A sensationally funny and affecting dark comedy, Three Billboards Outside Ebbing, Missouri arrived at Venice just as the festival was hitting a slump, and has reinvigorated it with a fiery passion. Martin McDonagh’s third feature is an immeasurable improvement on his sophomore effort Seven Psychopaths, and even tops his beloved debut In Bruges. Anchored by an acid sense of humour and a top-form Frances McDormand, this insightful study of collective guilt and individual forgiveness is also the year’s funniest film.

The billboards of the title are erected by McDormand’s Mildred Hayes, whose daughter was brutally murdered a year previous, and with no leads since then, she turns to public advertising to keep the case in the minds of the Ebbing police force. Gifted with cutting monologues and hilarious one-liners, all backed with real fury and tragedy, McDormand is never less than totally commanding in the kind of brilliant but difficult acting that should net her countless awards.

McDonagh’s electrifying script brings out the best in the rest of the cast too. Woody Harrelson is fabulous as Chief Willoughby, to whom the billboards are directly and damningly addressed, Sam Rockwell does his best work since Moon as a thuggish deputy, and Manchester by the Sea’s Lucas Hedges again proves his ability to hold his own against towering adult performances.

Occasionally, Three Billboards seems a little too pleased with itself, but with a greater sincerity and compassion for its characters than either of McDonagh’s previous films, this is nowhere near as grating as it might be. A perfectly downbeat ending provides the exact sort of unhappy non-closure that turns out to be the most logical and satisfying choice.
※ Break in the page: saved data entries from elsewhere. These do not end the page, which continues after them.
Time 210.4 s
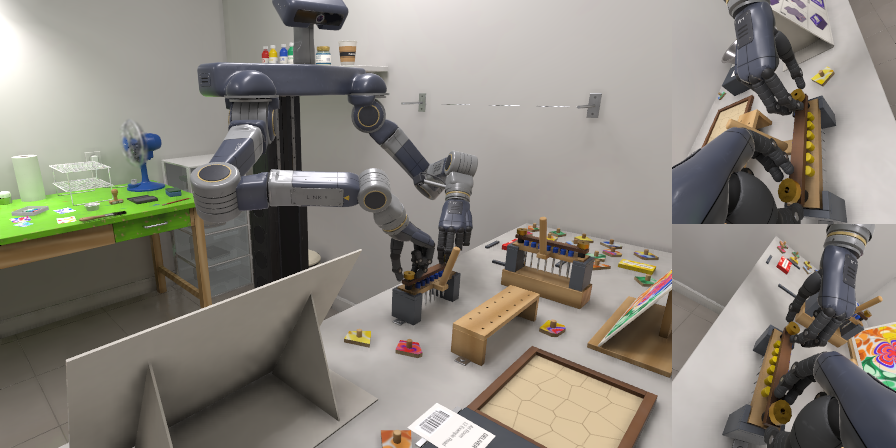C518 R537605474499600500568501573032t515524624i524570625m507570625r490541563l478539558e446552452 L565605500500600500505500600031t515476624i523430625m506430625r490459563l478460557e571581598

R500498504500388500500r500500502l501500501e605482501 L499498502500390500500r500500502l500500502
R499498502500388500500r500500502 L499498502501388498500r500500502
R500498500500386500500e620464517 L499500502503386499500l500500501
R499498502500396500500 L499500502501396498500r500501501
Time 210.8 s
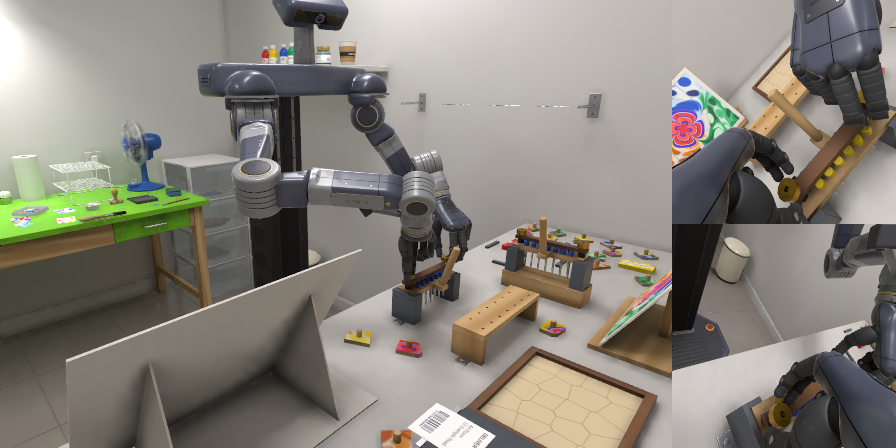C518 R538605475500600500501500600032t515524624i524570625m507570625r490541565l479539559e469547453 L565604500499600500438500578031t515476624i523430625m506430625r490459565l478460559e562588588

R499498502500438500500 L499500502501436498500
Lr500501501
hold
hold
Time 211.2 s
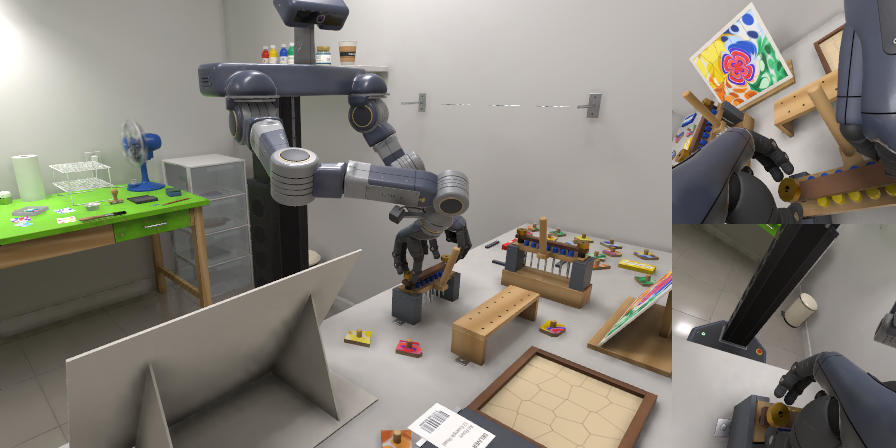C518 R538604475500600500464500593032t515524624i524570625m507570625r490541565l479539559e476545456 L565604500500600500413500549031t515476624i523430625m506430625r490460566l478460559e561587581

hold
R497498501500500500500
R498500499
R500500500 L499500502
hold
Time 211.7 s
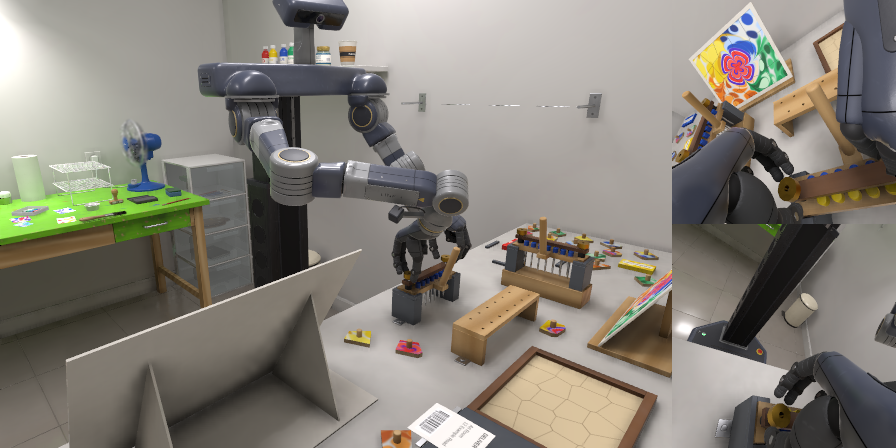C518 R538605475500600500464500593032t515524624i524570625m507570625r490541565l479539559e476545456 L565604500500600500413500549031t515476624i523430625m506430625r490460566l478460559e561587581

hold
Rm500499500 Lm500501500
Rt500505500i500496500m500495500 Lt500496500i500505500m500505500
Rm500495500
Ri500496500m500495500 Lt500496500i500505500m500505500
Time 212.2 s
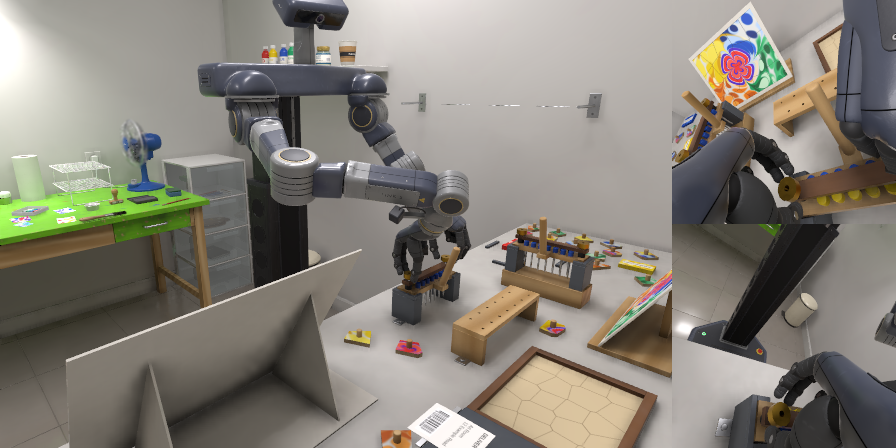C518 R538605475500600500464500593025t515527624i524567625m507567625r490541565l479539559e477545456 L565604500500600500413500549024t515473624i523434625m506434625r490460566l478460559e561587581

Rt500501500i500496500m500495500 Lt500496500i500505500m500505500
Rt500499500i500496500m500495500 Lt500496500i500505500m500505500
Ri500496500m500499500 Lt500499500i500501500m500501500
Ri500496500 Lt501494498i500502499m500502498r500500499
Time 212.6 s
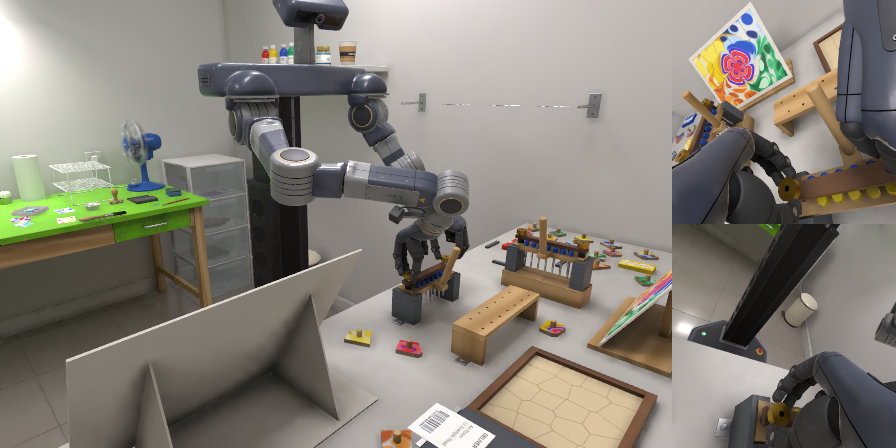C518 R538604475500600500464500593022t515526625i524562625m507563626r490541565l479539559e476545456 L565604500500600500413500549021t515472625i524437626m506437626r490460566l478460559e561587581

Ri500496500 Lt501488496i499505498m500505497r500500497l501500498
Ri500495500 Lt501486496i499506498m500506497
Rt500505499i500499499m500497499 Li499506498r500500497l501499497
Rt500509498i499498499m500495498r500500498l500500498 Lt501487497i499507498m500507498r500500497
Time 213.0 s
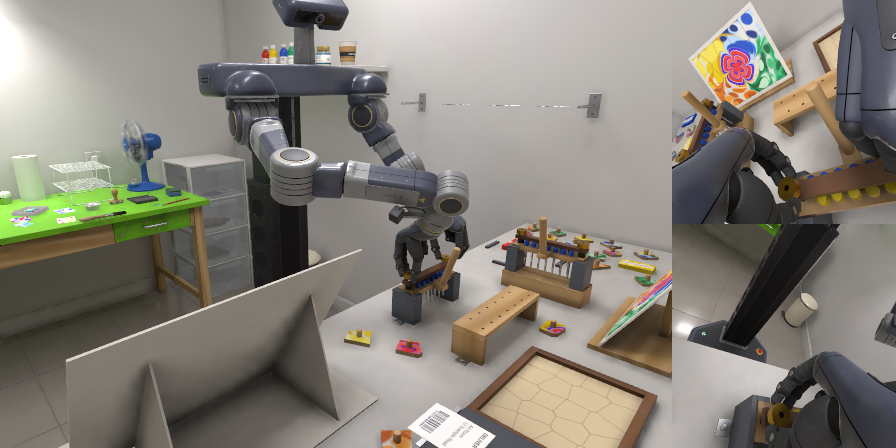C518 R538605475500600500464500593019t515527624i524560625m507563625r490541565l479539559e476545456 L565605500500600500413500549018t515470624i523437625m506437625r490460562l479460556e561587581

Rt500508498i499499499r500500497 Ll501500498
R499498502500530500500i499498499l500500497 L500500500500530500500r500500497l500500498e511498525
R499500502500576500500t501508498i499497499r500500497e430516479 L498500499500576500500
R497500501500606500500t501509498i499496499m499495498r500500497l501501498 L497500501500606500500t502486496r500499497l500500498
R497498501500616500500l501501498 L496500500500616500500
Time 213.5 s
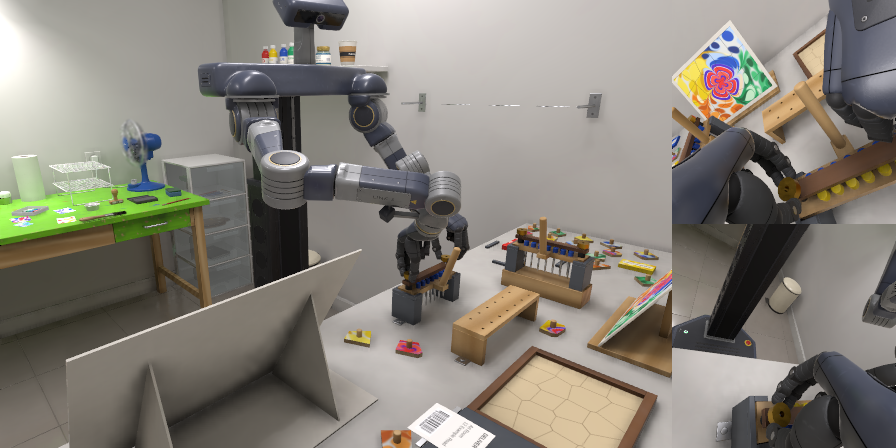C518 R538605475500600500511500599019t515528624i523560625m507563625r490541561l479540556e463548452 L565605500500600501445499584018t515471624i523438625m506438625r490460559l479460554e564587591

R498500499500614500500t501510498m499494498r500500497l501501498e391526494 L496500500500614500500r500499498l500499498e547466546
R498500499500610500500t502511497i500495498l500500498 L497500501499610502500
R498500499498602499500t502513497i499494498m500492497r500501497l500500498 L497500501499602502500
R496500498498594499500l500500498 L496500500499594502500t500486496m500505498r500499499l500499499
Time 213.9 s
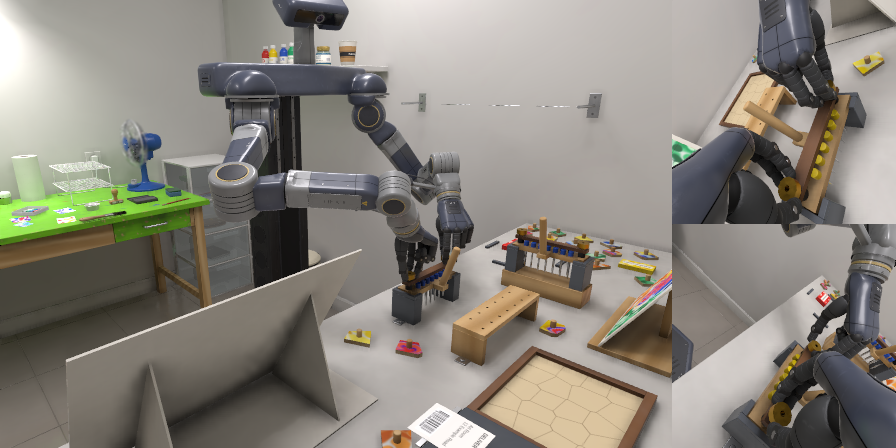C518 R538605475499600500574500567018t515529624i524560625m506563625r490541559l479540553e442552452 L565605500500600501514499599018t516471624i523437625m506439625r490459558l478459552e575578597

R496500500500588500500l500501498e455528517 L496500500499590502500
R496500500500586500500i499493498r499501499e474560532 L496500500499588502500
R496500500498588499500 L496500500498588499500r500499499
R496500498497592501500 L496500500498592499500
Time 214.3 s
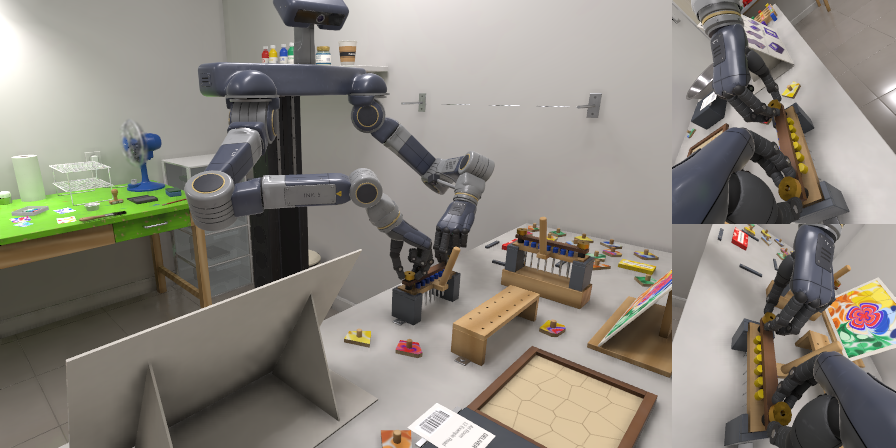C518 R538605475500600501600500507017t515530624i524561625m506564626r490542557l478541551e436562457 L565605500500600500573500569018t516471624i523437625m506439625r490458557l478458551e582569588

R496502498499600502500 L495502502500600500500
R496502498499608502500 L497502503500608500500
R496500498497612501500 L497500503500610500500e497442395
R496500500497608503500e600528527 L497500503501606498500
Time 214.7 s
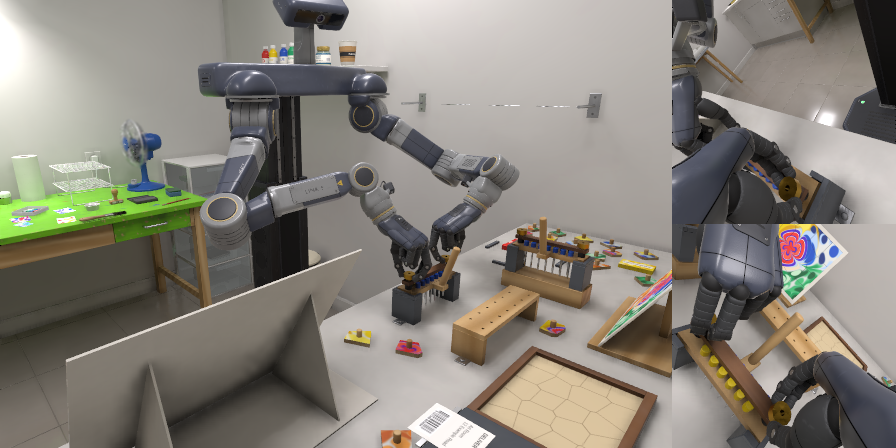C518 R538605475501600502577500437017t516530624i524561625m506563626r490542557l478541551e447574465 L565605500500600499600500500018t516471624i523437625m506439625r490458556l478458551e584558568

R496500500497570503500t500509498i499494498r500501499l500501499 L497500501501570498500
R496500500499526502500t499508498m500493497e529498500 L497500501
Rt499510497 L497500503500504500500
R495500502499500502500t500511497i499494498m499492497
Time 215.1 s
A film that you’d be willing to let go on forever, Three Billboards nevertheless quits while it is ahead, leaving all its characters in exactly the right place.

RATING: 5/5


INFORMATION

CAST: Frances McDormand, Woody Harrelson, Sam Rockwell, Peter Dinklage, Abbie Cornish, Lucas Hedges

DIRECTOR: Martin McDonagh

WRITER: Martin McDonagh

SYNOPSIS: After months have passed without a culprit in her daughter’s murder case, Mildred Hayes makes a bold move, painting three signs leading into her town with a controversial message directed at William Willoughby, the town’s revered chief of police. When his second-in-command Officer Dixon, an immature mother’s boy with a penchant for violence, gets involved, the battle between Mildred and Ebbing’s law enforcement is only exacerbated.